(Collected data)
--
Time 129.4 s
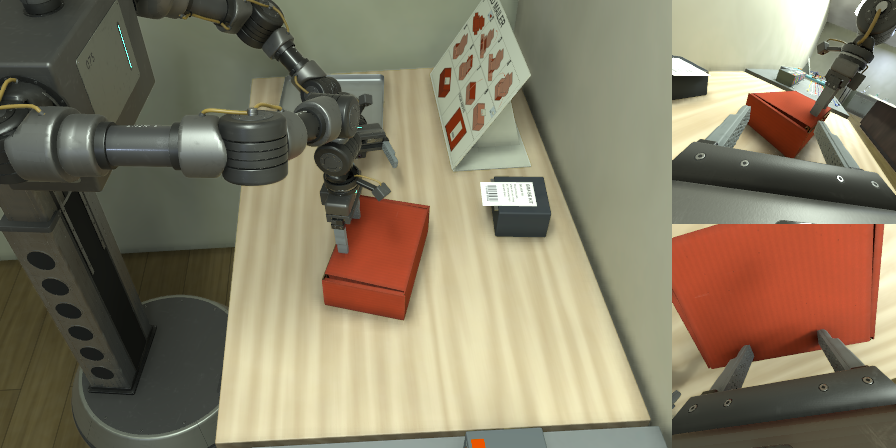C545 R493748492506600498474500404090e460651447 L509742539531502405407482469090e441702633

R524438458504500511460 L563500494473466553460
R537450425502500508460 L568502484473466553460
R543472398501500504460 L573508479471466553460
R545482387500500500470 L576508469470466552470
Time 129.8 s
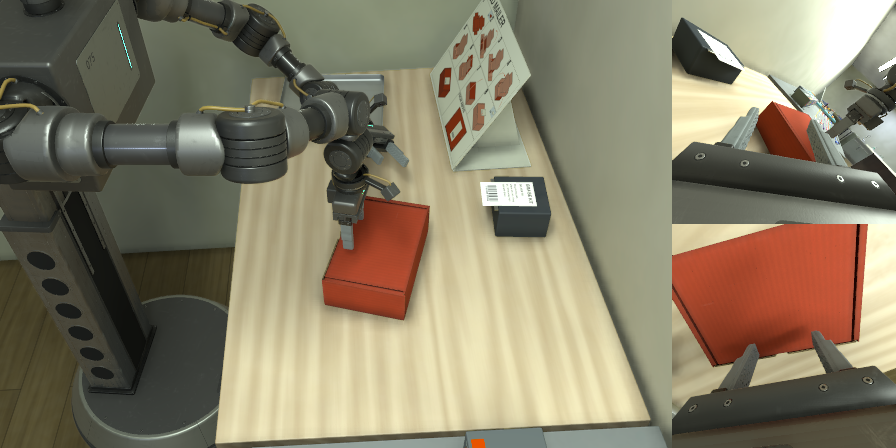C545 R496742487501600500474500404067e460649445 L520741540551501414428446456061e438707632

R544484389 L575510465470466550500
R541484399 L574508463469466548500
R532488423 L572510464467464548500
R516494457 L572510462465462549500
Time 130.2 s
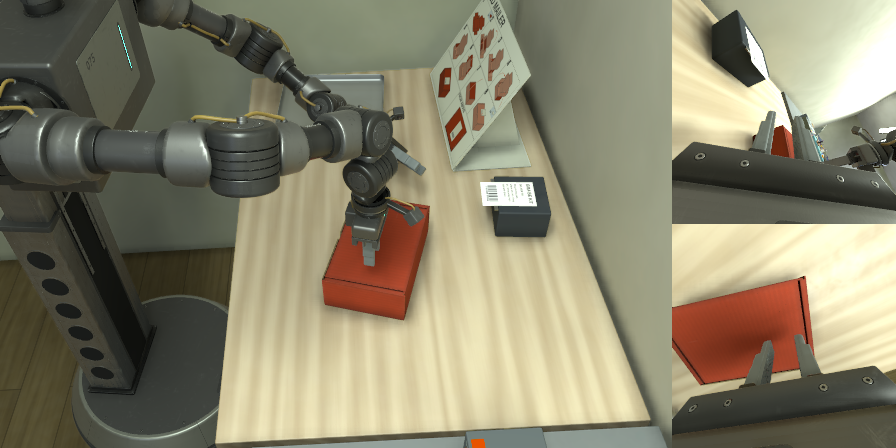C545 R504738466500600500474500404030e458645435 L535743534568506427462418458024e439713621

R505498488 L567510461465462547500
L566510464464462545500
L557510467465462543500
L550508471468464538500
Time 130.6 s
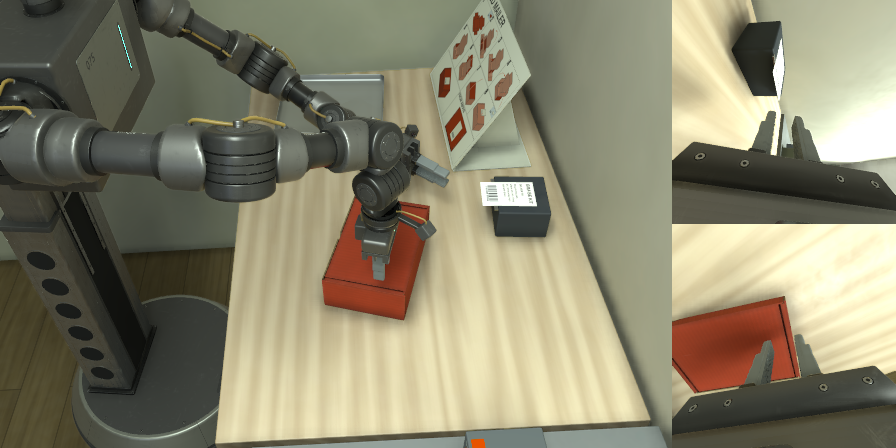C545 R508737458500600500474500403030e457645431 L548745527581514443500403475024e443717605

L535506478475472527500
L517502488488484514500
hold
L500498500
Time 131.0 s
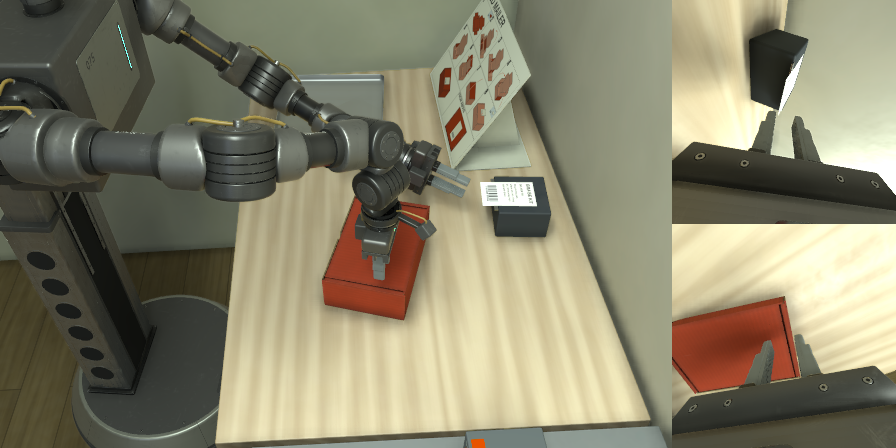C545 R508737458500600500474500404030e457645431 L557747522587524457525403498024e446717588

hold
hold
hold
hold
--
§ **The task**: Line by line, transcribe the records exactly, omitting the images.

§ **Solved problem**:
Time 129.4 s
C545 R493748492506600498474500404090e460651447 L509742539531502405407482469090e441702633

R524438458504500511460 L563500494473466553460
R537450425502500508460 L568502484473466553460
R543472398501500504460 L573508479471466553460
R545482387500500500470 L576508469470466552470
Time 129.8 s
C545 R496742487501600500474500404067e460649445 L520741540551501414428446456061e438707632

R544484389 L575510465470466550500
R541484399 L574508463469466548500
R532488423 L572510464467464548500
R516494457 L572510462465462549500
Time 130.2 s
C545 R504738466500600500474500404030e458645435 L535743534568506427462418458024e439713621

R505498488 L567510461465462547500
L566510464464462545500
L557510467465462543500
L550508471468464538500
Time 130.6 s
C545 R508737458500600500474500403030e457645431 L548745527581514443500403475024e443717605

L535506478475472527500
L517502488488484514500
hold
L500498500
Time 131.0 s
C545 R508737458500600500474500404030e457645431 L557747522587524457525403498024e446717588

hold
hold
hold
hold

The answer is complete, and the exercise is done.